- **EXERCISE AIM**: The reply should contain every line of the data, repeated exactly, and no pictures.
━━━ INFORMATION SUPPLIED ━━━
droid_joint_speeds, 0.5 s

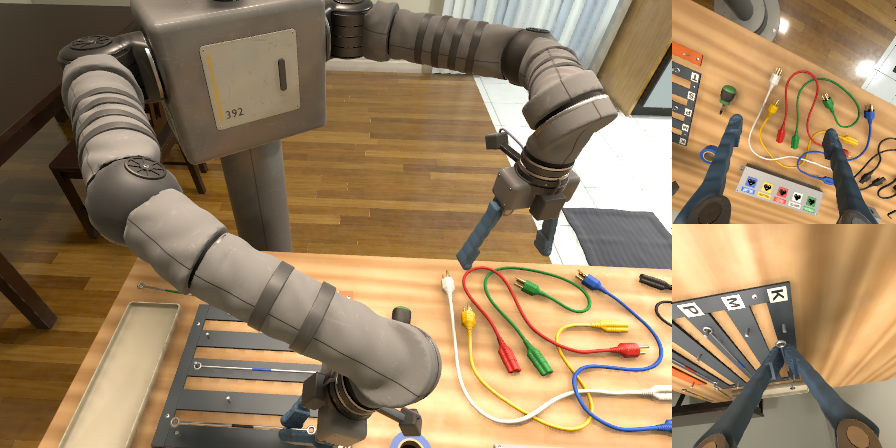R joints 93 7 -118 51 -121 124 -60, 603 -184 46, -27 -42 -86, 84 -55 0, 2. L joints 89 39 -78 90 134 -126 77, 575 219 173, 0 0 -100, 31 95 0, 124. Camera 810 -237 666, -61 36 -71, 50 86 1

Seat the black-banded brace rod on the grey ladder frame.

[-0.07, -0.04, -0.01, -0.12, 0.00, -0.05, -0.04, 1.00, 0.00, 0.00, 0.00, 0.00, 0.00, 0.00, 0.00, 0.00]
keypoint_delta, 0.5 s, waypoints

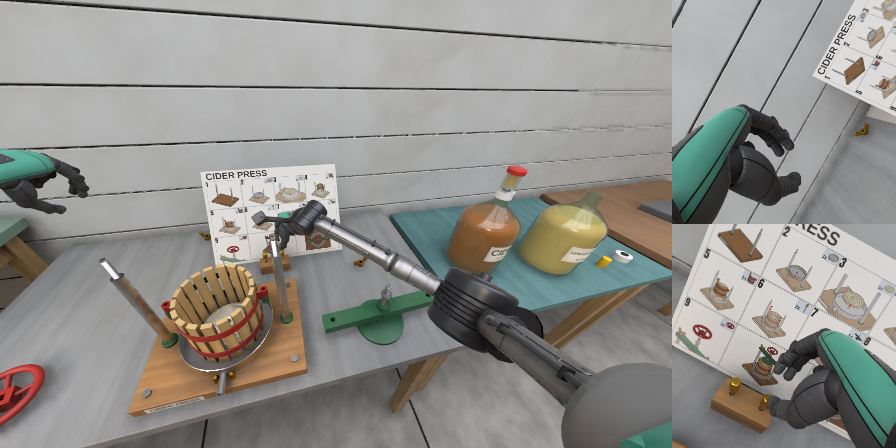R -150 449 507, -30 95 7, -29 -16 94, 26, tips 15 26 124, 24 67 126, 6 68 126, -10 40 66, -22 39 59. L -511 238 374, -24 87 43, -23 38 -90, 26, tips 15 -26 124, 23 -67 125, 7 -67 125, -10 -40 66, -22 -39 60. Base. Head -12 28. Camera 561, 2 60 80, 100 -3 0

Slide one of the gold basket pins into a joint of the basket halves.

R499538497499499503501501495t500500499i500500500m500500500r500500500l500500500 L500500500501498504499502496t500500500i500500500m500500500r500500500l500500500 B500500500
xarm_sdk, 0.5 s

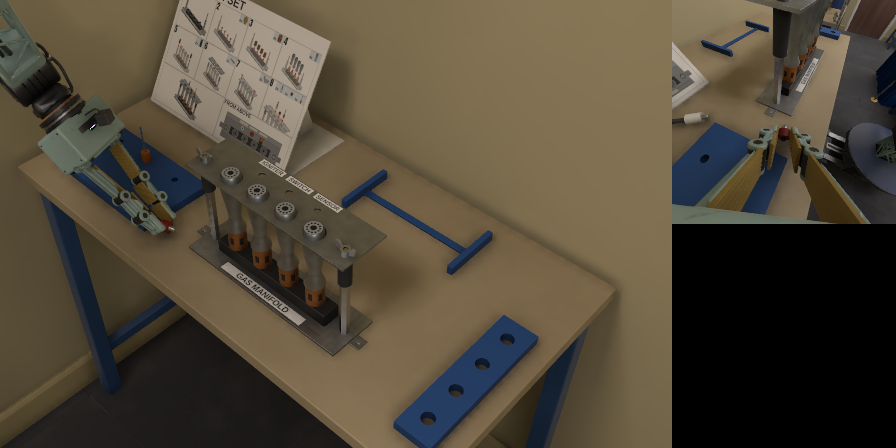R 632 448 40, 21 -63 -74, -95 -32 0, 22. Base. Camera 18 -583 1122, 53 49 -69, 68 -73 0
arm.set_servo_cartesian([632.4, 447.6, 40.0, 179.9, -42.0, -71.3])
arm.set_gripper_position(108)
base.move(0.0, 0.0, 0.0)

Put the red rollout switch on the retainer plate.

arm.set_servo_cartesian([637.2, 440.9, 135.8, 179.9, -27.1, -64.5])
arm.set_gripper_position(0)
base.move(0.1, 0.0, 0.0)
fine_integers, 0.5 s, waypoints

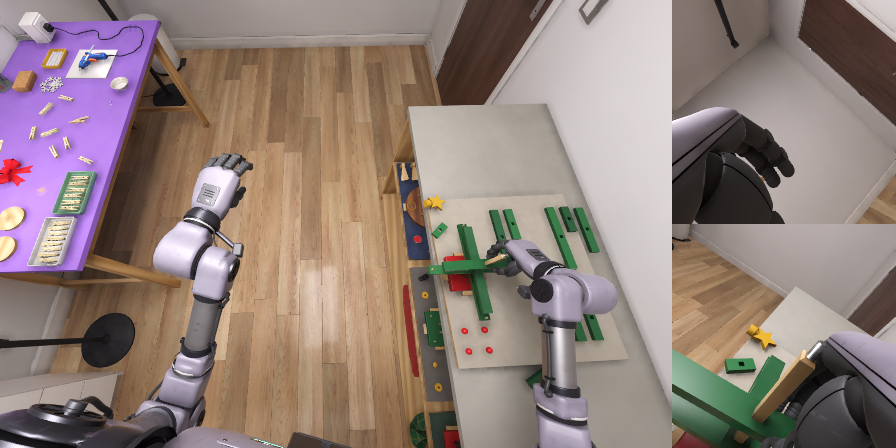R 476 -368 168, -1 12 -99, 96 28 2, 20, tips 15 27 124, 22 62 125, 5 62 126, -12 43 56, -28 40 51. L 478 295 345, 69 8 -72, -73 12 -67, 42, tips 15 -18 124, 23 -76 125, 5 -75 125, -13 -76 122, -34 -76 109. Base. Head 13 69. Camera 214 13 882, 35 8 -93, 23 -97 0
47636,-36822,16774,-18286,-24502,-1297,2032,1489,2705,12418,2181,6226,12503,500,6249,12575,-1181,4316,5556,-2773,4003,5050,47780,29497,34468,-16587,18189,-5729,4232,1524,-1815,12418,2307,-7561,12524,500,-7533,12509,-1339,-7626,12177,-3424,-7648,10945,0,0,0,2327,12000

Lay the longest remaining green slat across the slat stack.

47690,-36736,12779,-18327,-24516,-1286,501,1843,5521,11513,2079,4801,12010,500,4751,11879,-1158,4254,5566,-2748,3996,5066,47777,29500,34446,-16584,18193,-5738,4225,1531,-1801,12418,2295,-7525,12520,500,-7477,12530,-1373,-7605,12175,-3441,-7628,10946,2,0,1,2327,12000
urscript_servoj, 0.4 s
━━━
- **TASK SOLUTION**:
droid_joint_speeds, 0.5 s

R joints 93 7 -118 51 -121 124 -60, 603 -184 46, -27 -42 -86, 84 -55 0, 2. L joints 89 39 -78 90 134 -126 77, 575 219 173, 0 0 -100, 31 95 0, 124. Camera 810 -237 666, -61 36 -71, 50 86 1

Seat the black-banded brace rod on the grey ladder frame.

[-0.07, -0.04, -0.01, -0.12, 0.00, -0.05, -0.04, 1.00, 0.00, 0.00, 0.00, 0.00, 0.00, 0.00, 0.00, 0.00]
keypoint_delta, 0.5 s, waypoints

R -150 449 507, -30 95 7, -29 -16 94, 26, tips 15 26 124, 24 67 126, 6 68 126, -10 40 66, -22 39 59. L -511 238 374, -24 87 43, -23 38 -90, 26, tips 15 -26 124, 23 -67 125, 7 -67 125, -10 -40 66, -22 -39 60. Base. Head -12 28. Camera 561, 2 60 80, 100 -3 0

Slide one of the gold basket pins into a joint of the basket halves.

R499538497499499503501501495t500500499i500500500m500500500r500500500l500500500 L500500500501498504499502496t500500500i500500500m500500500r500500500l500500500 B500500500
xarm_sdk, 0.5 s

R 632 448 40, 21 -63 -74, -95 -32 0, 22. Base. Camera 18 -583 1122, 53 49 -69, 68 -73 0
arm.set_servo_cartesian([632.4, 447.6, 40.0, 179.9, -42.0, -71.3])
arm.set_gripper_position(108)
base.move(0.0, 0.0, 0.0)

Put the red rollout switch on the retainer plate.

arm.set_servo_cartesian([637.2, 440.9, 135.8, 179.9, -27.1, -64.5])
arm.set_gripper_position(0)
base.move(0.1, 0.0, 0.0)
fine_integers, 0.5 s, waypoints

R 476 -368 168, -1 12 -99, 96 28 2, 20, tips 15 27 124, 22 62 125, 5 62 126, -12 43 56, -28 40 51. L 478 295 345, 69 8 -72, -73 12 -67, 42, tips 15 -18 124, 23 -76 125, 5 -75 125, -13 -76 122, -34 -76 109. Base. Head 13 69. Camera 214 13 882, 35 8 -93, 23 -97 0
47636,-36822,16774,-18286,-24502,-1297,2032,1489,2705,12418,2181,6226,12503,500,6249,12575,-1181,4316,5556,-2773,4003,5050,47780,29497,34468,-16587,18189,-5729,4232,1524,-1815,12418,2307,-7561,12524,500,-7533,12509,-1339,-7626,12177,-3424,-7648,10945,0,0,0,2327,12000

Lay the longest remaining green slat across the slat stack.

47690,-36736,12779,-18327,-24516,-1286,501,1843,5521,11513,2079,4801,12010,500,4751,11879,-1158,4254,5566,-2748,3996,5066,47777,29500,34446,-16584,18193,-5738,4225,1531,-1801,12418,2295,-7525,12520,500,-7477,12530,-1373,-7605,12175,-3441,-7628,10946,2,0,1,2327,12000
urscript_servoj, 0.4 s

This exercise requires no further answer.